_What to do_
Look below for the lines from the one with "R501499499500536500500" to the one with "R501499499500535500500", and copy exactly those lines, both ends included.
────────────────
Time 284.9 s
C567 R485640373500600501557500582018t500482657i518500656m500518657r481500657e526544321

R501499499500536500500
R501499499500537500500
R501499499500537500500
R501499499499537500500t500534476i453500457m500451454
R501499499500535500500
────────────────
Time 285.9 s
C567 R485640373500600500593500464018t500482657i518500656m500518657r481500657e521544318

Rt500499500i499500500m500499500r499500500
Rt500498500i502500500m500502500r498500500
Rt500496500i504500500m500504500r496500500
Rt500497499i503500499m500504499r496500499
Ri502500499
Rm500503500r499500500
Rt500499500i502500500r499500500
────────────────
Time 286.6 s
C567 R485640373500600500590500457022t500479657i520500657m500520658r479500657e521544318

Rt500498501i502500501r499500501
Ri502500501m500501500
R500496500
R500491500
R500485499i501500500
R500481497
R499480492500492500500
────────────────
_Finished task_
R501499499500536500500
R501499499500537500500
R501499499500537500500
R501499499499537500500t500534476i453500457m500451454
R501499499500535500500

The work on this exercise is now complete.